Die einfache Jurte besteht aus vier oder fünf Scherengitter (mong: chana ), die leicht biegsam sind und aus Holzlatten bestehen. Die Holzlatten werden mit kleinen Ledernägeln (mong: üdeer ) zusammengehalten, so dass sie das Auseinanderfallen verhindern. Die Latten sind scherenartig beweglich,
und man kann sie so zusammendrücken, daß sie beim Transport relativ wenig Platz einnehmen.
Zunächst werden die Scherengitter kreisformig aufgebaut und mit Schnüren aneinandergebunden. Danach passt man den Türrahmen ein, den man mit zwei Anschlußgittern fest verbindet. Um die ganze, im Kreis stehende Gitterwand werden waagerecht zwei Seile fest gezogen, die die Jurte stabil halten.
Die Tür ist bei den Nomaden immer nach Süden ausgerichtet. Süden ist die heilige Hauptrichtung der Mongolen, wie auch für andere ostasiatische Völker.
Sie ist gerade mal 1,5 Meter hoch. Deshalb stehen die größeren Möbelstücke schon vor dem Aufbauen in der Mitte der Jurte, damit man später nicht mehr durch die kleine Tüt hereinzutragen braucht. Stehen die Wände fest, werden der runde Dachkranz (mong: toono ) und die zwei Säulen (mong: bagana ),
die für zusätzliche Stabilität sorgen, aufgestellt.
50-80 Dachstreben (mong: uni ),
je nach der Größe von Ger, verbinden die Scherengitter mit dem Dachkranz, dessen Außenseite entsprechende Öffnungen gehöhlt sind. Die Dachstreben werden dann am Dachkranz aufgesteckt und unten an den Scherengittern festgebunden. Damit ist der Rohbau fertig. Nun werden dieses Gerüst mehrere Filzdecken (mong: esgii tuurga ) rund um gewickelt.
Der Dachkranz wird von einem speziellen Filztuch (mong: örch ) bedeckt,
das mit Hilfe von Stricken zur Seite gezogen werden kann, so daß zugleich für die Beleuchtung und den Schutz gegen Klima gesorgt ist. Der Dachkranz dient nicht nur zur Beleuchtung und Belüftung, sondern fungiert auch als Sonnenuhr. Die Jurtenbewohner wissen immer Bescheid, um viewiel Uhr der Sonnenstrahl auf eine bestimmte Stelle in der Jurte fällt.
Über die Filzdecken wird noch eine auswaschbare Leinwand gezogen, das gegen Feuchtigkeit und Schmutz schützt und gleichzeitig sichert, daß die Jurte immer weiß aussieht.

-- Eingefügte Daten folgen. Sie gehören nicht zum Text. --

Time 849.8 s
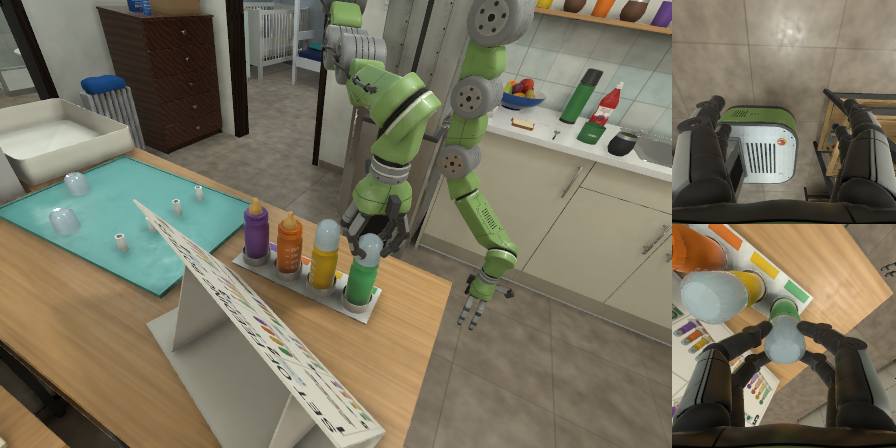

In der Jurte hat alles seinen genauen Platz. Der Osten (mong: züün ) ist die Seite von Frauen und der Westen (mong: baruun ) ist die Seite der Männer. Die hintere Seite der Jurte ist die Ehrenseite, die mittlere ist für das Alltagsleben bestimmt. Die vordere südliche Seite neben der Tür ist der Platz für die Arbeit und Tiere.
Der älteste oder geehrte Gast hat seinen Platz auf der rechten hinteren Seite, die für männliche Besucher bestimmt ist. Die Platzordnung der Besucher in der Jurte werden nicht etwa nach gesellschaftlichen Rang im europäischen Sinn, sondern nach ihrem Alter gesetzt.

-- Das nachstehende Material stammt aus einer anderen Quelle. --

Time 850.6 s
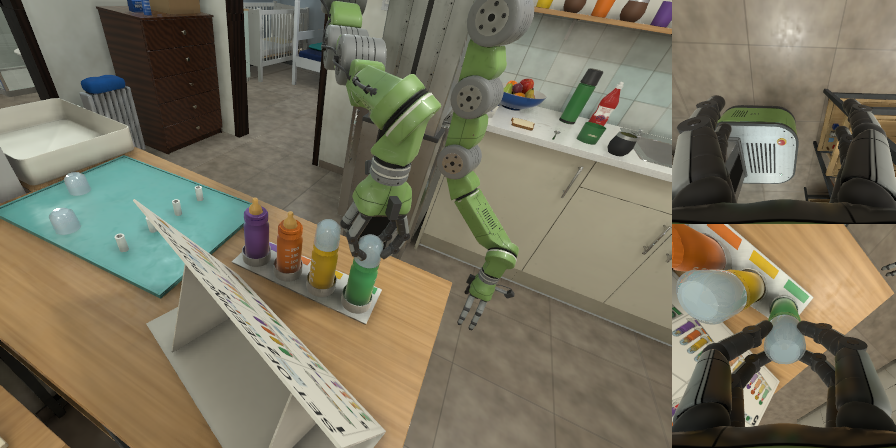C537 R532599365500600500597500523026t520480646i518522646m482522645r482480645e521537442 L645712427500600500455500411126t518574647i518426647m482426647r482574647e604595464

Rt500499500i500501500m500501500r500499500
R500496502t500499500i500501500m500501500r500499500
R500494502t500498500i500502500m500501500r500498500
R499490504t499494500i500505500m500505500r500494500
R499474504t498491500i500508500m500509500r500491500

Der Herd (mong: tulga ), das wichtigste Stück der Einrichtung, steht nicht nur in der Mitte der Jurte und ist somit auch das Zentrum des alltäglichen Lebens, sondern das dort brennende Feuer ist gleichzeitig der kultische Mittelpunkt der Jurte. Es darf keinen Abfall ins Jurtenfeuer geworfen werden, denn Feuer ist heilig.
Die kleine Öffnung des Herds ist nach Osten, der Seite der Frau bzw.

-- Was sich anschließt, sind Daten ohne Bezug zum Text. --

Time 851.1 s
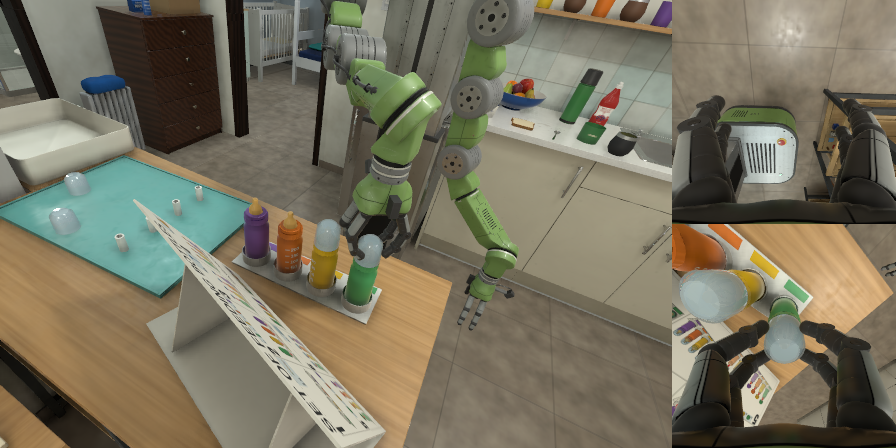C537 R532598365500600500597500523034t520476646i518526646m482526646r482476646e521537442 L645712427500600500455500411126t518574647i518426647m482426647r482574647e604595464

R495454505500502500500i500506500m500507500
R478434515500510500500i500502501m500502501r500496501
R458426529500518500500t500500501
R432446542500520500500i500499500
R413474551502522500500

"Feuerhüterin" "Herrin des Hauses" ausgerichtet. Oberhalb des Herds steht ein niedrigerer Esstisch.
Der Platz hinten in der Mitte, "Kopf der Jurte", ist ebenso heilig wie die Mitte selbst. Es ist ein Ort, wo auf einem Truhe die heilige Statue von Buddha oder Bilder von nahestehenden Menschen stehen. Wer bei einer Jurten-Familie übernachtet, sollte man darauf achten, dass man sich nicht mit dem Füßen Richtung Hausalter auf den Boden legt.
Wer eine Jurte betritt, sollte aufpassen, dass er nicht auf die Schwelle der Tür tritt:
Das verärgert die Steppen-Geister, bringt der Familie Unglück.
In der linken hinteren Ecke steht meistens Familienbett der Eltern, also die Familienseite. Der linke mittlere Platz ist der Tätigkeitsbereich der Frau, wo sie im Alltag während des Kochens und Nähens aufhält. Auf dem vorderen linken Platz stehen die Küchengeräte: Schüsseln, Tassen, Töpfe, Eimer mit Wasser usw. Gegenüber, an der vorderen rechten Seite,
arbeitet der Hausherr.
Hier stehen Sattel, Zaum, Sichel usw.
Bei einem sehr kalten Winter bringt man die neugeborenen Kleintiere auch in diesen Platz. In die rechte hintere Ecke stellt man die Truhe (mong: awdar ), wo man die Kleider und das Hab und Gut der Familie aufbewahrt.